In the absence of trust, in the absence of love for each other, even if we were to receive eternal life and immortal bodies, our mutual relations would be like that in some Hollywood horror movie –  a Zombie Apocalypse – in which we lurched eternally at one another consumed with hatred, but incapable of effectuating our violent impulses.  There are profound reasons why Christ asks us to embrace love and turn away from sin.  The opposite of the Zombie Apocalypse are the ethical and religious instructions found in the Sermon on the Mount, Matthew ch. 5-7.  Those declarations invite and direct us to leave decisively our phenomenal world and operate in a noumenal world.  The movement here is the movement of a whole community, not merely the ethical weight-lifting of a particular individual.

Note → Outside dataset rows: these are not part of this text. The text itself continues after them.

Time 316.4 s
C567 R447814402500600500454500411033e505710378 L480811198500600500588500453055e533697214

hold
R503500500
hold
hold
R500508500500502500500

Kant posed three central questions: – what can I know?; – what ought I to do?; – what may I hope?  They find answers more complex and complete than his Critique contemplates, because of the trust we have with God and each other.  His ‘I’ word is changed to ‘we.’ My list above of changed relations through trust is short and only representative – trust changes people and the relations we have with each other comprehensively, broadly, as individuals and collectively at a deeper level. Trust is the source of a communal vision for the new Christian relations we want in our lives. The early believers experienced hope by trusting in the startling message they heard.  That trust in the word preached to them lead them to share everything they owned in common (the point was they trusted in each other, not in schemes of property ownership which tend as they expand to become artificial and unrealistic, and from there to a cascading series of disappointments and conflicts). Our trust in God prepares us to trust each other and to supplement our faith – which is invariably weak in each of us as individuals.  We are called to gather, to pray in circles and worship in groups, as we are called to hear, believe and sing (thinking of We are one in the Spirit, we are one in the Lord)  – a platform of trust stretching across many arrangements of families, communities and societies.

The Questions Get Answered

This is the source of idealism, which needs an idea and soil into which it is planted.  What we may know is the love of Christ made manifest in a life and community we could not achieve as individuals.  What ought we do is to trust each other as Christians in forming this community which grows and develops organically.  What we may hope for is a society, a community and a complex set of intersecting lives and relations which is really better, not just a little better, than what the world is currently offering, which is simply various flavors of idolatry.  The First Commandment is not a logical trick or a logical puzzle.  It is the most essential communication from God, which gives rise to a doorway through which we join ourselves to God and to each other. What we may hope for is individual lives which meet our highest aspirations and secure our deepest beliefs. We may hope for lives which avoid and are not subject to natural and inescapable fears which arise from our vulnerability  – which may now be spiritually and experientially escaped – raptured – because we trust in God’s Word in a community.  Even perishing does not take us out of our community of grace.  Believers’ trust is the story of our Christian faith – Jesus who went to the cross trusting his Father in heaven – and the ground upon which the revelatory Wedding Feast of the Lamb is bequeathed and provided to us.

Adeste, fideles! – We the living, the joyful, the exuberant who trust in Christ – our Salvator Aeternus, who through his atoning work guides us into shared and mutual trust in a life that does not disappear into a grave but is resurrected into an eternal gift.  Jesus leads us from a Zombie Apocalypse of our own making (and which the world makes for us), into the noumenal world of his Sermon on the Mount.